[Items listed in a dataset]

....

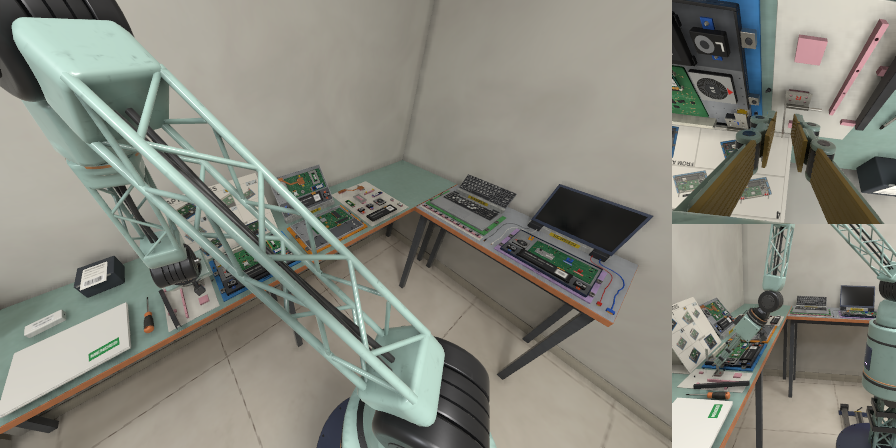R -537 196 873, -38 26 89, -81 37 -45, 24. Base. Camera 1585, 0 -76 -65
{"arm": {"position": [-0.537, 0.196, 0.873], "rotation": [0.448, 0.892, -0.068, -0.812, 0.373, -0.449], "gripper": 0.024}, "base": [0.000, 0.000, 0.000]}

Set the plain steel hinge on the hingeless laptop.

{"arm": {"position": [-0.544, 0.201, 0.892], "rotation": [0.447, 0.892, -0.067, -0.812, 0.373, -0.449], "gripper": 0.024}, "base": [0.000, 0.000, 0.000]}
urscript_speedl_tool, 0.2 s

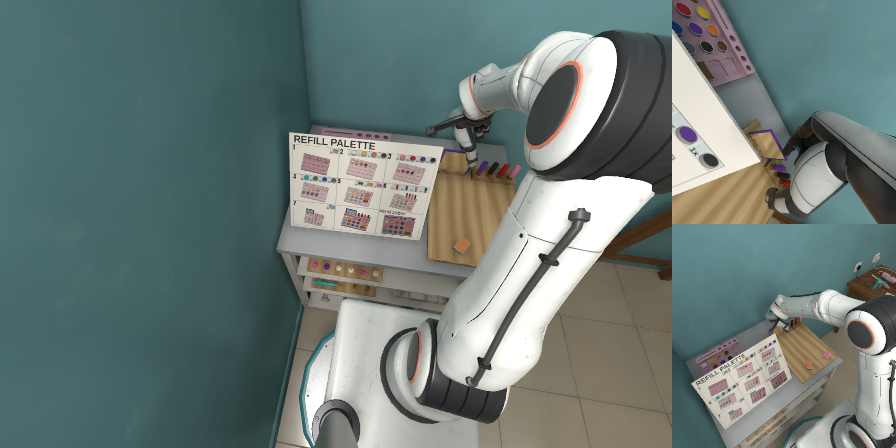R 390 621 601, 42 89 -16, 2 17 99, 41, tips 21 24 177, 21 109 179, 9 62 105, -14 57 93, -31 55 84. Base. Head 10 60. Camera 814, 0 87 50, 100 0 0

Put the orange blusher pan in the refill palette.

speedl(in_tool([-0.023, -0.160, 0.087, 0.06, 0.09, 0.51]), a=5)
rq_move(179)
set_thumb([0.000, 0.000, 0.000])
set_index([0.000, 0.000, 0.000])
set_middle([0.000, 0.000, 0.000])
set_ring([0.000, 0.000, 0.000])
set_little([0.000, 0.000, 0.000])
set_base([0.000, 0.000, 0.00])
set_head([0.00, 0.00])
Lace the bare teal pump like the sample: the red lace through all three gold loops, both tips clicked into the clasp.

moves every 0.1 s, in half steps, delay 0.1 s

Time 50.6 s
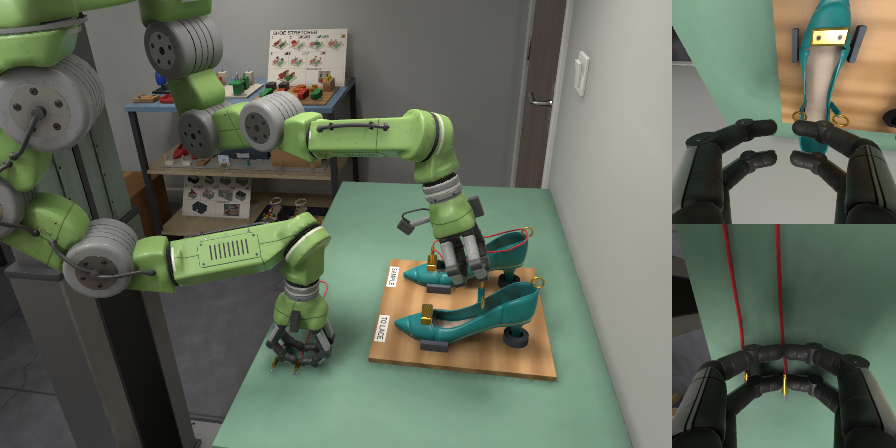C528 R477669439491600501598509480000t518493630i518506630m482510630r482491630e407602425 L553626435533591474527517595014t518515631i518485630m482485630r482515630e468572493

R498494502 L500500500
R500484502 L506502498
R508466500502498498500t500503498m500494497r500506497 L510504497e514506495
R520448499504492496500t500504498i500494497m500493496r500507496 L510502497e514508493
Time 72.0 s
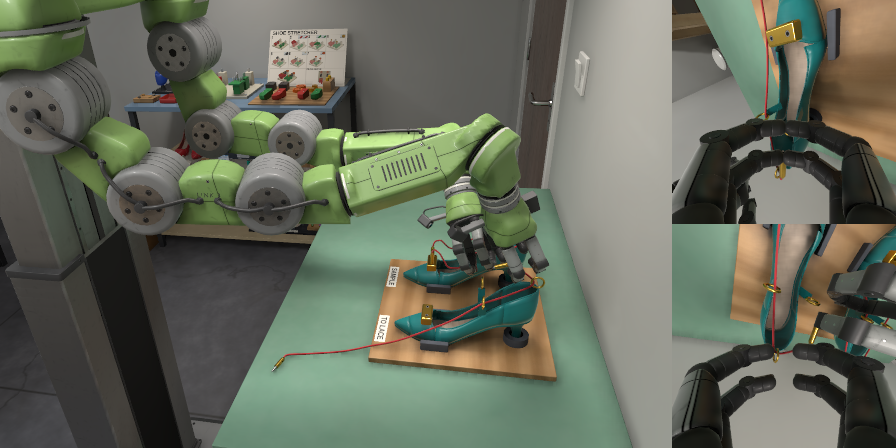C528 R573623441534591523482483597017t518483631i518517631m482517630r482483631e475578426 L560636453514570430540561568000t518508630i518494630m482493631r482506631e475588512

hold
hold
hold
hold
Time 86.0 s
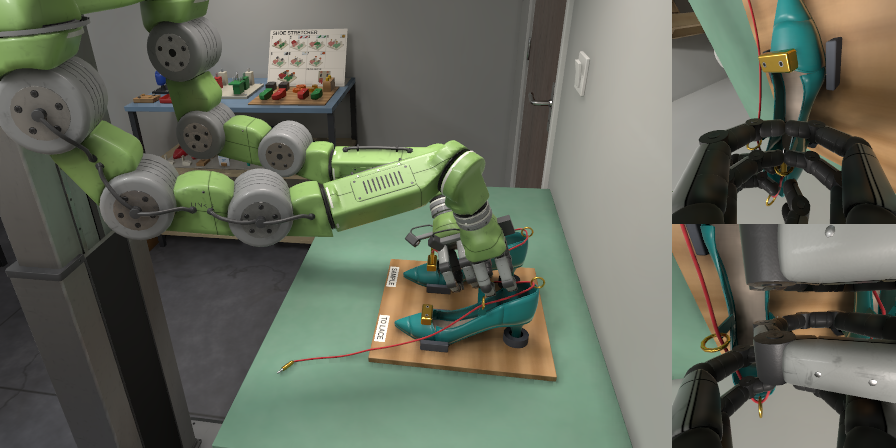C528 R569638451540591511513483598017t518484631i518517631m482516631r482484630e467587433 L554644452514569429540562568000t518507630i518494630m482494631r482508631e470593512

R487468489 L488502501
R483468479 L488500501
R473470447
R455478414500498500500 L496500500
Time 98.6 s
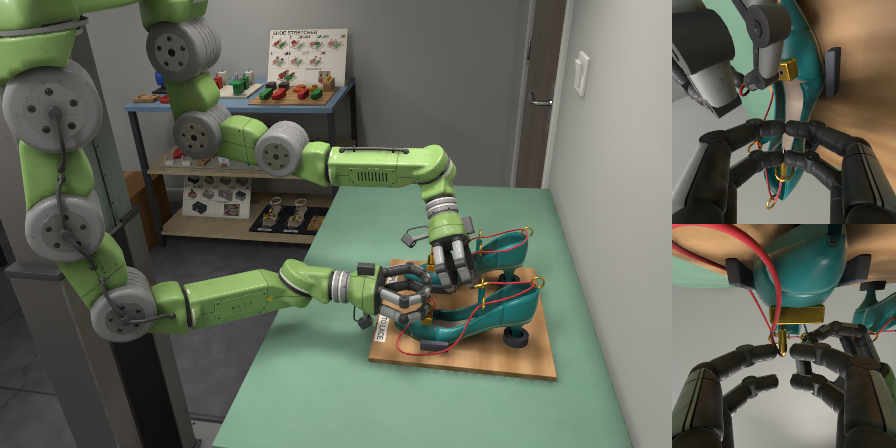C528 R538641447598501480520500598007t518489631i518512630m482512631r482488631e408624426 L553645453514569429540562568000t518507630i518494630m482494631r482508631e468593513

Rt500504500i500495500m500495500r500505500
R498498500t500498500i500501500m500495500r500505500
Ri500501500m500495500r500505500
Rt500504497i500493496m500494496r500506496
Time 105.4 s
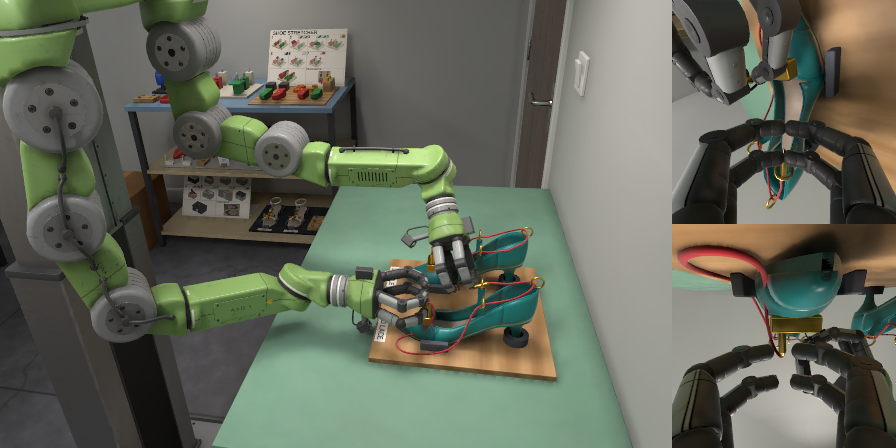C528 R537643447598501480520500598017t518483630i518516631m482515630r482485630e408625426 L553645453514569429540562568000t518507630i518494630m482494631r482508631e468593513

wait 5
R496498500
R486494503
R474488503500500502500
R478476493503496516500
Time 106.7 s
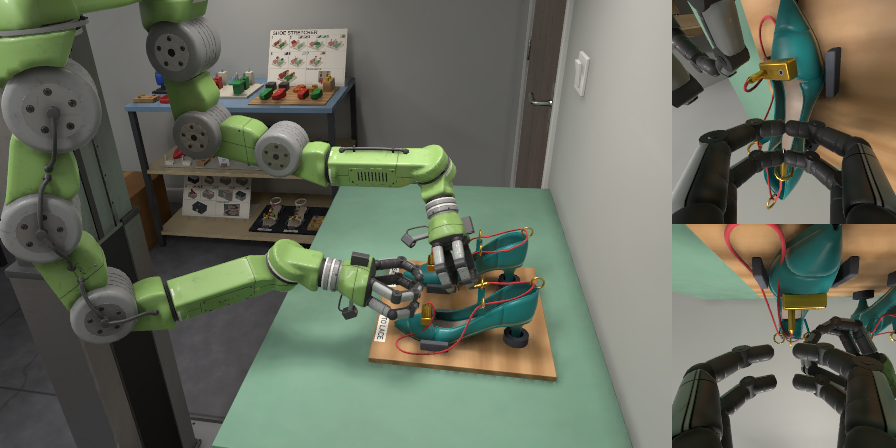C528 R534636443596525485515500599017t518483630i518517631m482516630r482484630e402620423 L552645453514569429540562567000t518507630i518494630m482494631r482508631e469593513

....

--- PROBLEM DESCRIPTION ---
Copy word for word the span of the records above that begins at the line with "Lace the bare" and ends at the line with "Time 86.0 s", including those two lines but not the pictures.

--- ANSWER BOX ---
Lace the bare teal pump like the sample: the red lace through all three gold loops, both tips clicked into the clasp.

moves every 0.1 s, in half steps, delay 0.1 s

Time 50.6 s
C528 R477669439491600501598509480000t518493630i518506630m482510630r482491630e407602425 L553626435533591474527517595014t518515631i518485630m482485630r482515630e468572493

R498494502 L500500500
R500484502 L506502498
R508466500502498498500t500503498m500494497r500506497 L510504497e514506495
R520448499504492496500t500504498i500494497m500493496r500507496 L510502497e514508493
Time 72.0 s
C528 R573623441534591523482483597017t518483631i518517631m482517630r482483631e475578426 L560636453514570430540561568000t518508630i518494630m482493631r482506631e475588512

hold
hold
hold
hold
Time 86.0 s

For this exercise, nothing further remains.